Без малейших колебаний подсела. Блеск счастливых глаз угас, не встретив в ответ такого же. Больная вздрогнула, когда незнакомка легко накрыла её руку своей.
– Эй, всё хорошо?
Глупый вопрос. Вера пялилась. На тонкие ноги, голые хрупкие плечи, каскад светлых волос. Узрела явление! Что-то значительно худшее или лучшее, чем просто человека.
– Да ладно, не кусаюсь, – хохотнула новенькая, когда больная вспрыгнула.
Нисколько не смутилась чудачки с обмотанной головой. Как-никак, здесь психолог принимает. Каким ещё персонажам шататься поблизости?
– Посиди со мной. Расскажи о себе. Меня Элоиза зовут. Для друзей – Лиз. Ты… эй, ты чего? Чего бледнеешь?
Элоиза осторожно взяла в Веру за оба запястья. Они показались ей ватными на ощупь. Такими когда-то стали лапки любимого покойного котёнка. Лиз («Для друзей») определённо ляпнула что-то не то, потому что взгляд местной стал совершенно диким. Только он один выдавал ураган невысказанных эмоций. Вера боялась. Боялась имени, как и знакомого безрассудства.
«Смелая. Такие им нужны. У каждого десятого есть это».
Ощутила вкус железа. Тёплая кровь быстро заполняла рот. Или слюна омывала украденную вещь, что камнем придавила язык.
«Какой-то народ мёртвым в рот камни клал.

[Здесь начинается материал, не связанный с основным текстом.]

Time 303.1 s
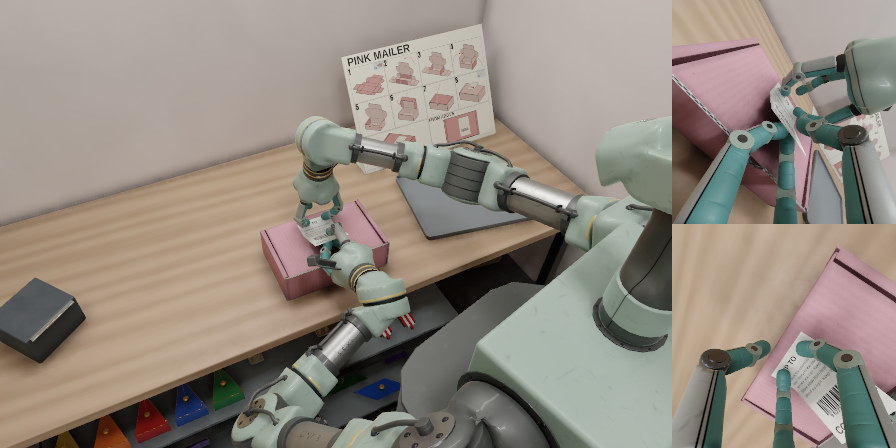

Мама… в Испании. Тепло. У Лизы тёплые руки. Две Лизы. Два телефона. Мой украли. Все мои вещи украли».
Поток спутанных мыслей лишил воли. Реальность заключила в стеклянный куб. Стенки задавили. Искренний порыв, попытка предупредить Элоизу, излить душу, запустил в мозгу сложный алгоритм. Схема проста: больше усилий – сильнее отдача. Для Веры она обернулась ступором, и всё на свете в одночасье перестало иметь значение.
Перепуганная незнакомка тщетно пыталась разбудить молчунью. Похлопывала по плечам, обхватывала её мертвенно-бледные щёки ладошками. Не заметила возникшего далеко за спиной санитара во всём голубом. Молодой человек облегчённо выдохнул и направился к этим двоим.
– Что ты делаешь? – обратился вызванный Филиным старожила к Элоизе, не скрывая раздражения. – Перестань.
– Ох, слава Богу! Пожалуйста, помогите. Она…
– Отпусти, – и сам отнял её руки от Веры.
Чтоб на всякий случай отвадить новенькую от местной дурочки, продолжил маленький спектакль. Сжал плечо больной. Она помнит его хватку. Такая же перекрыла ей кислород, чтоб не визжала по пути в операционную.
– От меня больше ни на шаг. Мама волнуется за тебя, а ты так себя ведёшь. Всё, идём в палату. Идём.
Санитар направлял «овцу», что покорно семенила рядом. Элоиза растерялась. Почувствовала себя… глупо. В который раз влезла, куда не просили. Она бросила в догонку:
– Доктор, а что с ней? Ей плохо! Ей…
Эхо отразилось от стен, смешалось с шарканьем шлёпанцев. Левый свалился, но владелица не обратила никакого внимания. Не запнулась даже. Голубой тапочек остался валяться туфелькой Золушки, опоздавшей на бал. Лиз порывалась, да не окликнула. Всё равно ненужный. Как она – ненужная.